Clashes broke out less than an hour after polls opened, and not long before Catalonia regional president Carles Puigdemont was expected to turn up to vote at the sports center. Polling station workers reacted peacefully and broke out into songs and chants challenging the officers' presence.
Puigdemont was forced to vote in Cornella de Terri, near the northern city of Girona, his spokesman told The Associated Press.
Police had sealed off many voting centers in the hours before the vote to prevent their use. Others were filled with activists determined to hold their ground.
Spanish riot police forcefully removed a few hundred would-be voters from a polling station at a school in Barcelona. The scene was repeated at other locations, although voting was peaceful in some spots.
Daniel Riano, 54, was inside when the police pushed aside a large group gathered outside busted in the Estela school's front door.
"We were waiting inside to vote when the National Police used force to enter, they used a mace to break in the glass door and they took everything," he said. "One policeman put me in a headlock to drag me out while I was holding my wife's hand! It was incredible. They didn't give any warning."
Joaquim Bosch, a 73-year-old retiree at Princep de Viana high school, was uneasy about a possible police response to the crowds.
"I have come to vote to defend the rights of my country, which is Catalonia," Bosch said. "I vote because of the mistreatment of Catalonia by Spain for many years."
Before dawn, reporters with The Associated Press saw ballot boxes wrapped in plastic bags being carried into some of the polling stations in Barcelona occupied by parents and activists. The plastic ballot boxes, bearing the seal of the Catalan regional government, were placed on tables, prompting cheers from hopeful voters who had gathered in schools before dawn.

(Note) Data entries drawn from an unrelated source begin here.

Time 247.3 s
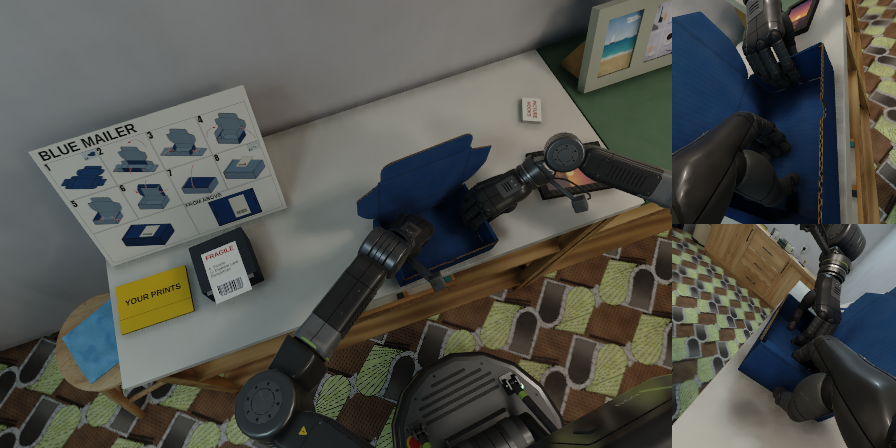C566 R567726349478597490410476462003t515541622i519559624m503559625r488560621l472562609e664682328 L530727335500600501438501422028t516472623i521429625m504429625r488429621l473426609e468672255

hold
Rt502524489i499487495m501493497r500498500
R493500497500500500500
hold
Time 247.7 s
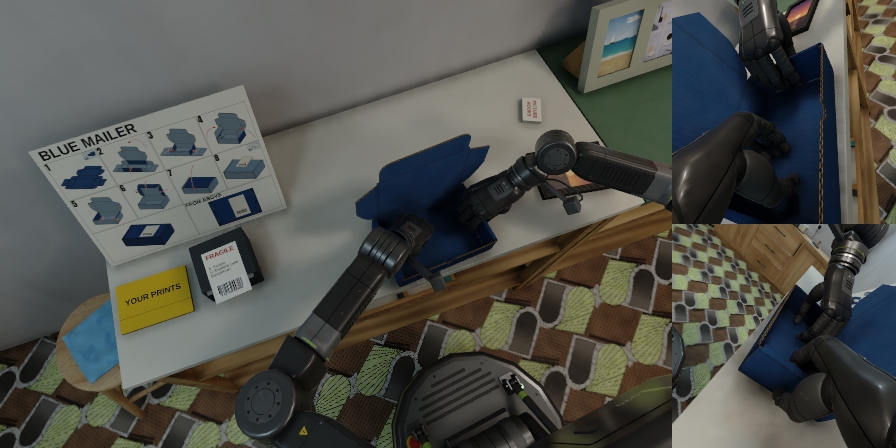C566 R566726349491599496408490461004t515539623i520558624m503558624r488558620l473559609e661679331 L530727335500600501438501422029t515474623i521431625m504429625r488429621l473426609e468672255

Courts and police have been cracking down for days to halt the vote, confiscating 10 million paper ballots and arresting key officials involved in the preparations. On Saturday, Civil Guard agents dismantled the communications systems used to connect voting stations, count the votes and vote online. That prompted the Spanish government to announce that holding the referendum Sunday would be "impossible."